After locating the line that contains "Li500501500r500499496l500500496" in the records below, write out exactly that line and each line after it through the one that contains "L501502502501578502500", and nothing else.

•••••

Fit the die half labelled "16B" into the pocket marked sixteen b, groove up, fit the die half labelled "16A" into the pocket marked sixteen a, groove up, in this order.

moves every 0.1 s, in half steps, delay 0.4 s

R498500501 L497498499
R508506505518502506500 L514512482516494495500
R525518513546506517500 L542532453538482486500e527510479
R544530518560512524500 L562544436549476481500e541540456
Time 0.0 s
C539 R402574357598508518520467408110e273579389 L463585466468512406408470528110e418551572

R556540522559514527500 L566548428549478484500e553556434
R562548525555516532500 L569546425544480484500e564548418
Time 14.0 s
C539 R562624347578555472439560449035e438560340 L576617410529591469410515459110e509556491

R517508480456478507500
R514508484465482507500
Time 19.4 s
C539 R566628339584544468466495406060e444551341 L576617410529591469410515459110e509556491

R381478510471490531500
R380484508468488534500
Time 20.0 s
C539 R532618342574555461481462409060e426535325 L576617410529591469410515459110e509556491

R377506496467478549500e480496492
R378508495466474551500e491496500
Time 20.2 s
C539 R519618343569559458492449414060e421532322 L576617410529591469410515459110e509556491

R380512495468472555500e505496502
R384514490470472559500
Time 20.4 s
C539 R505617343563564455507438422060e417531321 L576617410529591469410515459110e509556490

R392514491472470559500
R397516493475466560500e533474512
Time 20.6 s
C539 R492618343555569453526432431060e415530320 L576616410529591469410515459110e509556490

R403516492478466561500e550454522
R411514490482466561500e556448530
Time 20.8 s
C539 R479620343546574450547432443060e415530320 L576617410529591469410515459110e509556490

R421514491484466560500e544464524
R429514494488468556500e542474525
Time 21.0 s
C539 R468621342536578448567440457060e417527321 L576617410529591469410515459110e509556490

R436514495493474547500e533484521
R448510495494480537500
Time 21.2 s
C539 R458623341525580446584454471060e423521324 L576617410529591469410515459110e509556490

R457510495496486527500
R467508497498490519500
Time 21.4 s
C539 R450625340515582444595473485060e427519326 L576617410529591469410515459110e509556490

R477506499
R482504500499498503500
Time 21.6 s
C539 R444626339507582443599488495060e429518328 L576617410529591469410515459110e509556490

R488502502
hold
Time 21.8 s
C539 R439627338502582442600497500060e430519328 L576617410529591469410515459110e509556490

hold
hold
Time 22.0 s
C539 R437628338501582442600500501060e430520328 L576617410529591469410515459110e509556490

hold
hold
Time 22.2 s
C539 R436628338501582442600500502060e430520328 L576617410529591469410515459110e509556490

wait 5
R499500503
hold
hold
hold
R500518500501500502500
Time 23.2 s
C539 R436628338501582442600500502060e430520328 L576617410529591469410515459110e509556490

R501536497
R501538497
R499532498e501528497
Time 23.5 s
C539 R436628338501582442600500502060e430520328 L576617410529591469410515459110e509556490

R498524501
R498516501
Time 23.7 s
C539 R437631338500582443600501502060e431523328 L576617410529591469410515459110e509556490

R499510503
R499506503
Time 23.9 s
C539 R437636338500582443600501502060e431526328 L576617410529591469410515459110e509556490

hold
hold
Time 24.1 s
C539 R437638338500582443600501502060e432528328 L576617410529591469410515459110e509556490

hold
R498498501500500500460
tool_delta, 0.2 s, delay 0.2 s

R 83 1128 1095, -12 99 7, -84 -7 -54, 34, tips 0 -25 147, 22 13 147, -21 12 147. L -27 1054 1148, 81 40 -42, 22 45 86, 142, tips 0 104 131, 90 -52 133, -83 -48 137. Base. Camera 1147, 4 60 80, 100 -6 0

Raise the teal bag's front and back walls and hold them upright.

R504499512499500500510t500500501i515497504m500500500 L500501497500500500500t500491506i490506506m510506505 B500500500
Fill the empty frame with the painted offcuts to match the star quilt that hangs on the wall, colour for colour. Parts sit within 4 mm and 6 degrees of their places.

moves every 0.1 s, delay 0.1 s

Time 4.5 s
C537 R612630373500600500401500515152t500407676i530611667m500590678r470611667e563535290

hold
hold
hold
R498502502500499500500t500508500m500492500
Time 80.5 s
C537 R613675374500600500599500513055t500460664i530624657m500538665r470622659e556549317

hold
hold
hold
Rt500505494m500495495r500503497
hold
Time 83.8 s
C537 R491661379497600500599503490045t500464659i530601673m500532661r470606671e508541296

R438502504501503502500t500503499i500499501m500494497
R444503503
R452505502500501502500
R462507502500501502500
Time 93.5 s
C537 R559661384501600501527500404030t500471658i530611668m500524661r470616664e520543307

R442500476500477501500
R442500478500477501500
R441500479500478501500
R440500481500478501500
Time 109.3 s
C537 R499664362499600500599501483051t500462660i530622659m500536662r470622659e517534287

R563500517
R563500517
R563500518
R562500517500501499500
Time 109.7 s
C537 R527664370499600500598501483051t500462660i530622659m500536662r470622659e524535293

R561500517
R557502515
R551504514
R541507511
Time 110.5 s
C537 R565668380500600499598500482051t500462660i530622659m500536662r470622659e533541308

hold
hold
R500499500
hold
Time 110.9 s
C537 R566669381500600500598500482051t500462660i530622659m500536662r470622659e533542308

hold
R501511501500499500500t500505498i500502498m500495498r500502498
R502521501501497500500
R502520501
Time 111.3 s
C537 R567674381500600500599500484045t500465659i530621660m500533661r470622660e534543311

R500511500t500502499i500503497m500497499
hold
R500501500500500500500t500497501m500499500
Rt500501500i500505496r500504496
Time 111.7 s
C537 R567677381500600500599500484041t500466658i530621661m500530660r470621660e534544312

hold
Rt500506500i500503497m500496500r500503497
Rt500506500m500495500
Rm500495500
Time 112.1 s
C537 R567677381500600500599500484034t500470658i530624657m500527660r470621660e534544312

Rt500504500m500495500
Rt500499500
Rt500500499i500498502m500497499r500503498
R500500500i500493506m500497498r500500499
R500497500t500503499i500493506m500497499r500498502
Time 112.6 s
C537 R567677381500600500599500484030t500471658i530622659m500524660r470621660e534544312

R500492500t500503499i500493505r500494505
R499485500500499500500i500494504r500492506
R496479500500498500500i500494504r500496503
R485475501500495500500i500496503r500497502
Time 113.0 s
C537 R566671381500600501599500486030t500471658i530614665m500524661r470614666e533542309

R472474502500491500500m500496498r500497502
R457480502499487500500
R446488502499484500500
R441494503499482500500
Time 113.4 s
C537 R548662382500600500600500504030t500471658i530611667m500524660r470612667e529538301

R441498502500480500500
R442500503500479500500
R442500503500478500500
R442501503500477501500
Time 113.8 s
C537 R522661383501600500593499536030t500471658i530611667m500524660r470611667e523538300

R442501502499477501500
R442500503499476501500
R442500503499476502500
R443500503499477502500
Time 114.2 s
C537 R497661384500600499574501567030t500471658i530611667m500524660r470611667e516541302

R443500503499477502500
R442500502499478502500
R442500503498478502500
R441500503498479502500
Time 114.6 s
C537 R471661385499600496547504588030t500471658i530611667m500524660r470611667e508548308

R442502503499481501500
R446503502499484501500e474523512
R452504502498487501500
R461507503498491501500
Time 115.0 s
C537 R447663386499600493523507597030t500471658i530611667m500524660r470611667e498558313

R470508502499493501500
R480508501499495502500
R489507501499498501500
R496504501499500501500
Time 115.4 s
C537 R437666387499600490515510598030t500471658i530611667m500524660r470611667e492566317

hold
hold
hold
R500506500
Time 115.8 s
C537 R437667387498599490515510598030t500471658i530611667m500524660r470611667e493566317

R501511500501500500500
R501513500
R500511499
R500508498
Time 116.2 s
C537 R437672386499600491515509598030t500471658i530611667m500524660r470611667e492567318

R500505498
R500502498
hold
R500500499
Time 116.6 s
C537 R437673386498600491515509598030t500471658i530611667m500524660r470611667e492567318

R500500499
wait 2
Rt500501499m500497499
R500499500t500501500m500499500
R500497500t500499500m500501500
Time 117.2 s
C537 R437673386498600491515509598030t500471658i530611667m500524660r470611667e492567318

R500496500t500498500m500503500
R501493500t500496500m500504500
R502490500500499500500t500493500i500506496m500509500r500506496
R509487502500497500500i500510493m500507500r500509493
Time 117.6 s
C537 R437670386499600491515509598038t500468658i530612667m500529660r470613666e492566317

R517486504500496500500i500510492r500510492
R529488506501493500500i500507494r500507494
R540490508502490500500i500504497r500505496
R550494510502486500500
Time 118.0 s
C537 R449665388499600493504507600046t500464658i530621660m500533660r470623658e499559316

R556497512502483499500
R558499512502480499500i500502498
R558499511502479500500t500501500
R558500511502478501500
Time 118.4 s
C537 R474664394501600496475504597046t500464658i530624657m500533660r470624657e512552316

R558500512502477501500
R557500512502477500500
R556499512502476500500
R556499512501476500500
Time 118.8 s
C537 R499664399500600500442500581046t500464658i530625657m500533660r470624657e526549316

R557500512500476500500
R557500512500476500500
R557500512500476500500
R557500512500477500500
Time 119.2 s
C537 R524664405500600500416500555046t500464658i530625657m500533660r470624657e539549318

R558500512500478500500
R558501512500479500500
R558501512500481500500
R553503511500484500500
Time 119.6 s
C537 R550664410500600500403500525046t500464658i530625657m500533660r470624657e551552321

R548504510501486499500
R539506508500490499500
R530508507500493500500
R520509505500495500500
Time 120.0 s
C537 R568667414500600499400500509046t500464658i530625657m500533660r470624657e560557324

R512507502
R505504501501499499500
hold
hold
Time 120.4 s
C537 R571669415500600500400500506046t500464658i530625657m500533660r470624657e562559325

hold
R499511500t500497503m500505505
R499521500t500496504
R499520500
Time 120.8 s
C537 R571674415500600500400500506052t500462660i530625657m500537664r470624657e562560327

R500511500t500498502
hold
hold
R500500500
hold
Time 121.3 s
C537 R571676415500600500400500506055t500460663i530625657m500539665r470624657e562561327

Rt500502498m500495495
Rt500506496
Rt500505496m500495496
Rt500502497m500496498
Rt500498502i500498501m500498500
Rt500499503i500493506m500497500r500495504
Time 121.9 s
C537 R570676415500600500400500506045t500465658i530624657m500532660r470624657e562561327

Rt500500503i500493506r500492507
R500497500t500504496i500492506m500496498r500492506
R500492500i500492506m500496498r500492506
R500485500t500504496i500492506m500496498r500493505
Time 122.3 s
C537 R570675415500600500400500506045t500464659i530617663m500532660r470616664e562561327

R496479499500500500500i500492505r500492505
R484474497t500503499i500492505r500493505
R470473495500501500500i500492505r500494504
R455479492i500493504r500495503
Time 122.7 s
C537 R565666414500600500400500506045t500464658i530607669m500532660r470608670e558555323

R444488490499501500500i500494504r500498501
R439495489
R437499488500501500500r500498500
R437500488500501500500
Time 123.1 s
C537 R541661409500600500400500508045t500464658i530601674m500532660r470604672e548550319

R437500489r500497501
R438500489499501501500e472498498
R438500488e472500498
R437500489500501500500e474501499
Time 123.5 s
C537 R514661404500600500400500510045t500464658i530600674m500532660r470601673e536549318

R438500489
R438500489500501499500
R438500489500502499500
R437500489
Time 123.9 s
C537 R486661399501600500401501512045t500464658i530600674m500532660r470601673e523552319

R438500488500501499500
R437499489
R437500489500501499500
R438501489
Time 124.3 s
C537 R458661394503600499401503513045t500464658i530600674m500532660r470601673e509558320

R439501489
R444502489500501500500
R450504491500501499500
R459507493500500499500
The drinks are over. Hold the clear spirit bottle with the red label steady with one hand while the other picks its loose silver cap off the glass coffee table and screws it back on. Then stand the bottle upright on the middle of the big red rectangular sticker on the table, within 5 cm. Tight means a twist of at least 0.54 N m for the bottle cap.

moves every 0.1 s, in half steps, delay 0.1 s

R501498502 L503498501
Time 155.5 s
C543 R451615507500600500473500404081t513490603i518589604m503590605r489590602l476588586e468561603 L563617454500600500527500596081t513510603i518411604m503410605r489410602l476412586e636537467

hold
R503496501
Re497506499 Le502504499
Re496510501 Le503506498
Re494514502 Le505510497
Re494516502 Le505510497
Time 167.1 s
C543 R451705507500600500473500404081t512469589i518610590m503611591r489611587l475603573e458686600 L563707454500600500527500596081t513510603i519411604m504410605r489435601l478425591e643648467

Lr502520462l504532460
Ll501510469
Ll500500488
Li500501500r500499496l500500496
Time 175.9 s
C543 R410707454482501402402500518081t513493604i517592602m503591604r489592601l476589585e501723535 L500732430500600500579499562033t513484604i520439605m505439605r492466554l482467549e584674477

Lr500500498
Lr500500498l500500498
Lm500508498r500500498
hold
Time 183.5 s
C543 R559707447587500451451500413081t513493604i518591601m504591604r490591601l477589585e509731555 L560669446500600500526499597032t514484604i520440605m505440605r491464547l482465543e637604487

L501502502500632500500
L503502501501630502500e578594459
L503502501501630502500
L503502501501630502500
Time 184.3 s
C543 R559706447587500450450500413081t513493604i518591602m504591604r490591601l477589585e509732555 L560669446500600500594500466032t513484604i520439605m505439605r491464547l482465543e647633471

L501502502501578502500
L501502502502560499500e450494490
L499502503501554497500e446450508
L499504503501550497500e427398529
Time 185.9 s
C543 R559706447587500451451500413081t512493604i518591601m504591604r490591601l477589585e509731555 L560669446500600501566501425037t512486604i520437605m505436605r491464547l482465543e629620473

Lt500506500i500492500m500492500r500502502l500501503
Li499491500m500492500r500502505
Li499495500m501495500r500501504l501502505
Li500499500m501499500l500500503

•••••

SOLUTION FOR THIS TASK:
Li500501500r500499496l500500496
Time 175.9 s
C543 R410707454482501402402500518081t513493604i517592602m503591604r489592601l476589585e501723535 L500732430500600500579499562033t513484604i520439605m505439605r492466554l482467549e584674477

Lr500500498
Lr500500498l500500498
Lm500508498r500500498
hold
Time 183.5 s
C543 R559707447587500451451500413081t513493604i518591601m504591604r490591601l477589585e509731555 L560669446500600500526499597032t514484604i520440605m505440605r491464547l482465543e637604487

L501502502500632500500
L503502501501630502500e578594459
L503502501501630502500
L503502501501630502500
Time 184.3 s
C543 R559706447587500450450500413081t513493604i518591602m504591604r490591601l477589585e509732555 L560669446500600500594500466032t513484604i520439605m505439605r491464547l482465543e647633471

L501502502501578502500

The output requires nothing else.